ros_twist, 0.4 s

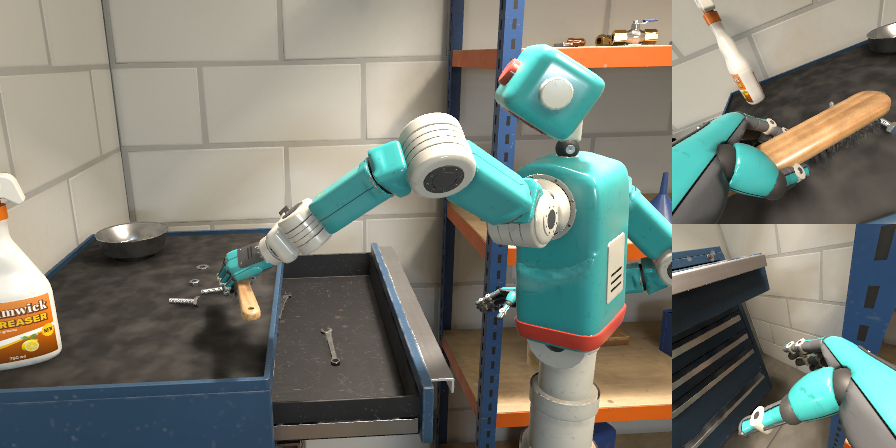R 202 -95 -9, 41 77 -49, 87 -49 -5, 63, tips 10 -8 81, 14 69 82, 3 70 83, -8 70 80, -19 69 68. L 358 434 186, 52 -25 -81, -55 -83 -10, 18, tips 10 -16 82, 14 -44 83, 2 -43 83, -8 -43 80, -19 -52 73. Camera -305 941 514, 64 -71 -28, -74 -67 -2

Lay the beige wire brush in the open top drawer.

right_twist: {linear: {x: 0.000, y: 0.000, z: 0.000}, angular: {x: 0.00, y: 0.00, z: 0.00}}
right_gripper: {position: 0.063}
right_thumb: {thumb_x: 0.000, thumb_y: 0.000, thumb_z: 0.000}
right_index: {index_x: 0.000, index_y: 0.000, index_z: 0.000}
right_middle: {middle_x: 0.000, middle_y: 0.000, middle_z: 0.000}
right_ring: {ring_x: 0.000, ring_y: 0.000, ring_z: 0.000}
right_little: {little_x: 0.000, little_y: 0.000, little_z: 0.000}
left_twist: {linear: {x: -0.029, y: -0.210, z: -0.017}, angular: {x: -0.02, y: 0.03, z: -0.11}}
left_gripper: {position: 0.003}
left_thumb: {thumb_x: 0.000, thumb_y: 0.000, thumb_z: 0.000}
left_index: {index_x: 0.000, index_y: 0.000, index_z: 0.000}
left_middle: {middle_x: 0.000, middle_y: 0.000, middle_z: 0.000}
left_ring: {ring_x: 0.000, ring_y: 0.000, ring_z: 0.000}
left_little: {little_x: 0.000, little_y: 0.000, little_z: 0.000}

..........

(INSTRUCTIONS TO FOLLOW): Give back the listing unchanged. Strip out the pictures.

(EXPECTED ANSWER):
ros_twist, 0.4 s

R 202 -95 -9, 41 77 -49, 87 -49 -5, 63, tips 10 -8 81, 14 69 82, 3 70 83, -8 70 80, -19 69 68. L 358 434 186, 52 -25 -81, -55 -83 -10, 18, tips 10 -16 82, 14 -44 83, 2 -43 83, -8 -43 80, -19 -52 73. Camera -305 941 514, 64 -71 -28, -74 -67 -2

Lay the beige wire brush in the open top drawer.

right_twist: {linear: {x: 0.000, y: 0.000, z: 0.000}, angular: {x: 0.00, y: 0.00, z: 0.00}}
right_gripper: {position: 0.063}
right_thumb: {thumb_x: 0.000, thumb_y: 0.000, thumb_z: 0.000}
right_index: {index_x: 0.000, index_y: 0.000, index_z: 0.000}
right_middle: {middle_x: 0.000, middle_y: 0.000, middle_z: 0.000}
right_ring: {ring_x: 0.000, ring_y: 0.000, ring_z: 0.000}
right_little: {little_x: 0.000, little_y: 0.000, little_z: 0.000}
left_twist: {linear: {x: -0.029, y: -0.210, z: -0.017}, angular: {x: -0.02, y: 0.03, z: -0.11}}
left_gripper: {position: 0.003}
left_thumb: {thumb_x: 0.000, thumb_y: 0.000, thumb_z: 0.000}
left_index: {index_x: 0.000, index_y: 0.000, index_z: 0.000}
left_middle: {middle_x: 0.000, middle_y: 0.000, middle_z: 0.000}
left_ring: {ring_x: 0.000, ring_y: 0.000, ring_z: 0.000}
left_little: {little_x: 0.000, little_y: 0.000, little_z: 0.000}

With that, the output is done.